Brain-imaging techniques have provided a powerful tool to access mental representations' content and dynamics. Non-invasive imaging such as Electroencephalography (EEG) and Magnetoencephalography (MEG) provides a fine-grained dissection of the sequence of brain activities. The analysis of these time-resolved signals can be enhanced with temporal decoding methods that offer vast and untapped potential for determining how mental representations unfold over time. In the present thesis, we use these decoding techniques, along with a series of novel experimental paradigms, on EEG and MEG signals to investigate the neural mechanisms of auditory processing in the human brain, ranging from neural representation of acoustic features to the higher level of cognition, such as music perception and speech imagery.
First, we reported our findings regarding the role of temporal coherence in auditory source segregation. We showed that the perception of a target sound source can only be segregated from a complex acoustic background if the acoustic features (e.g., pitch, location, and timbre) induce temporally modulated neural responses that are mutually correlated. We used EEG signals to measure the neural responses to the individual acoustic feature in complex sound mixtures. We decoded the effect of attention on these responses. We showed that attention and the coherent temporal modulation of the acoustic features of the target sound are the key factors that induce the binding of the target features and its emergence as the foreground sound source.

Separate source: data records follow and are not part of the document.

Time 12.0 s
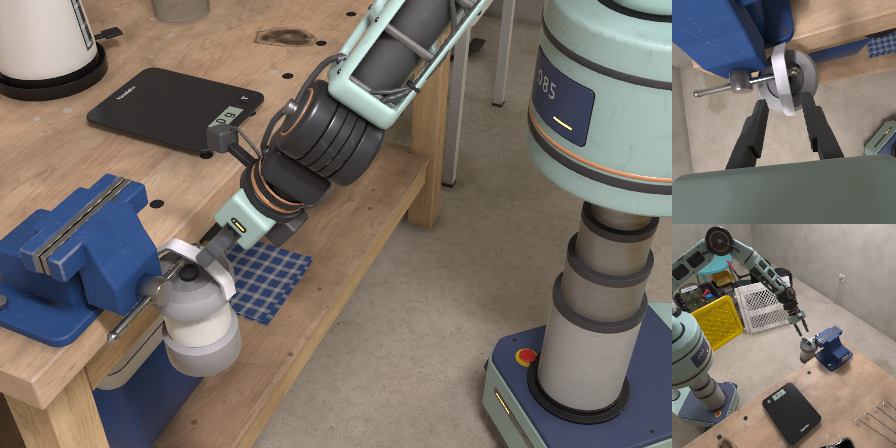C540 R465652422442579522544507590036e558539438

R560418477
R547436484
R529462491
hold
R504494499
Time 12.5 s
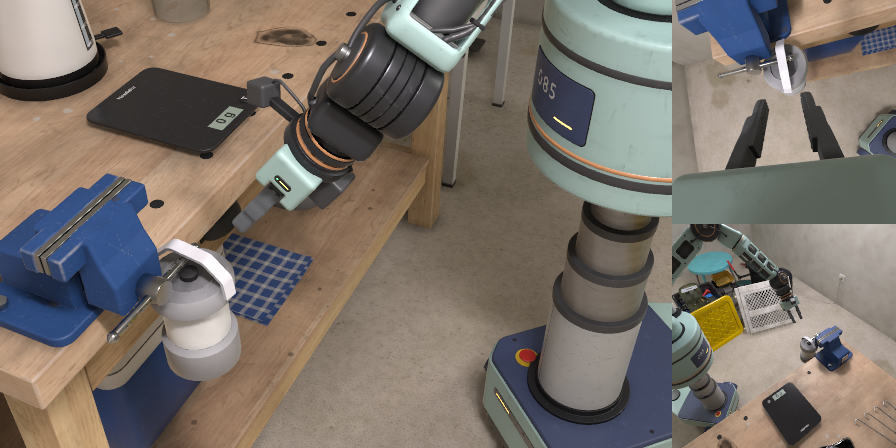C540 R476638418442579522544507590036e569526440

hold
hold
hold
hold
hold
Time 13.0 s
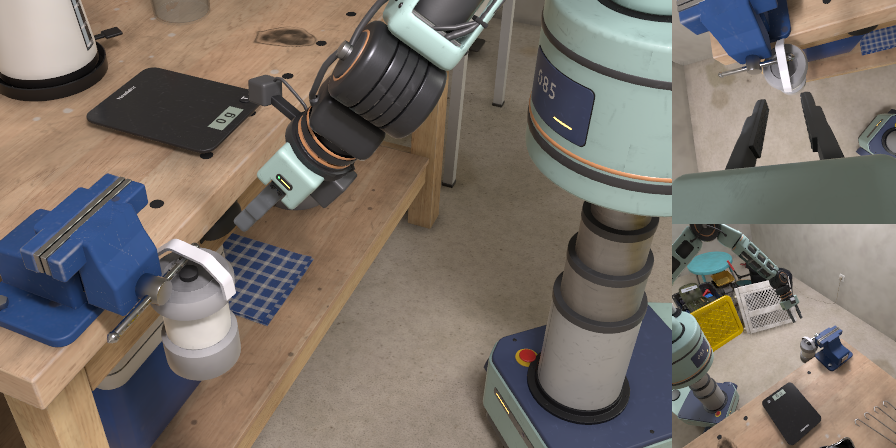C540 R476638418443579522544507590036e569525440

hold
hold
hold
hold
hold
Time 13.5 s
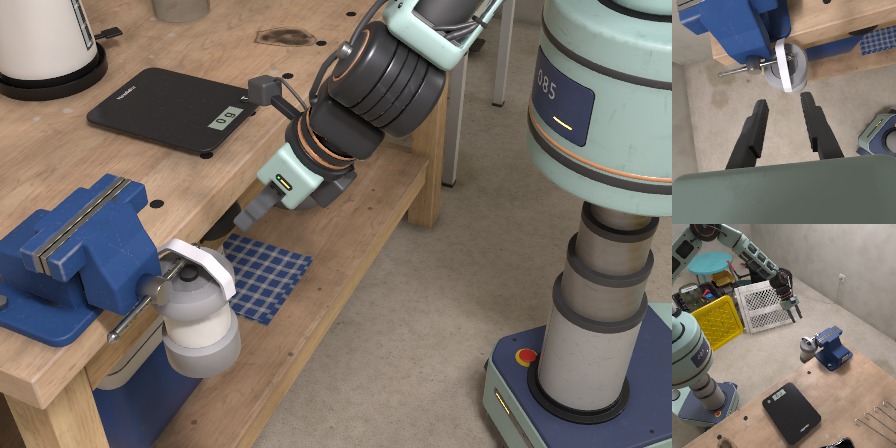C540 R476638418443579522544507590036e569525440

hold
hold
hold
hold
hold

Next, we explored how the brain learns the statistical structures of sound sequences in different musical contexts. The ability to detect probabilistic patterns is central to many aspects of human cognition, ranging from auditory perception to the enjoyment of music. We used artificially generated melodies derived from uniform or non-uniform musical scales. We collected EEG signals and decoded the neural responses to the tones in a melody with different transition probabilities. We observed that the listener's brain only learned the melodies' statistical structures when derived from non-uniform scales.

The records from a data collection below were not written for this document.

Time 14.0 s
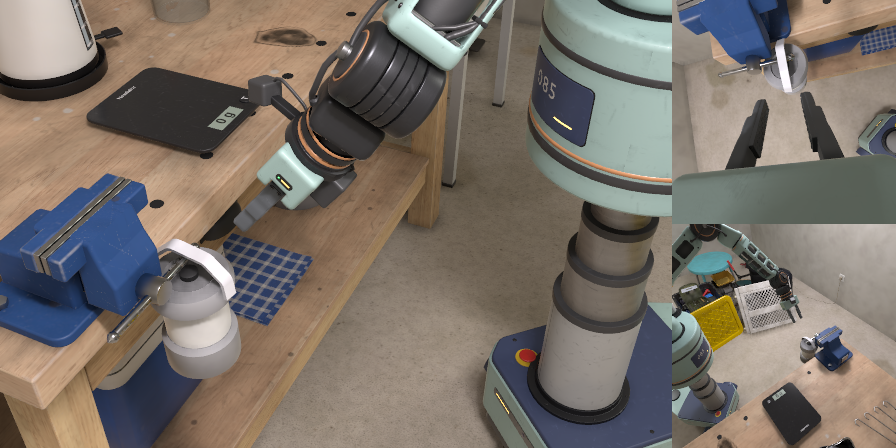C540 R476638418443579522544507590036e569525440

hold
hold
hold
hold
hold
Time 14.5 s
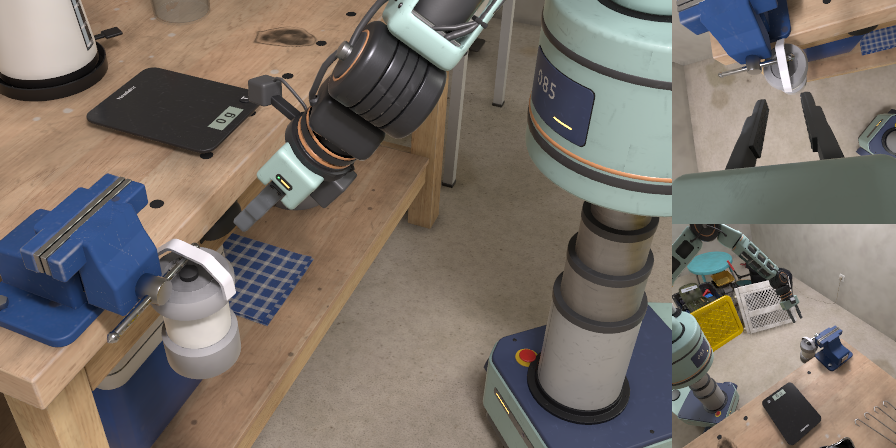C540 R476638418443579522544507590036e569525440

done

Finally, we investigated brain processing during speech and music imagery with Brain-Computer Interface applications. We developed an encoder-decoder neural network architecture to find a transformation between neural responses to the listened and imagined sounds. Using this map, we could reconstruct the imagery signals reliably, which could be used as a template to decode the actual imagery neural signals. This was possible even when we generalized the model to unseen data of an unseen subject. We decoded these predicted signals and identified the imagined segment with remarkable accuracy.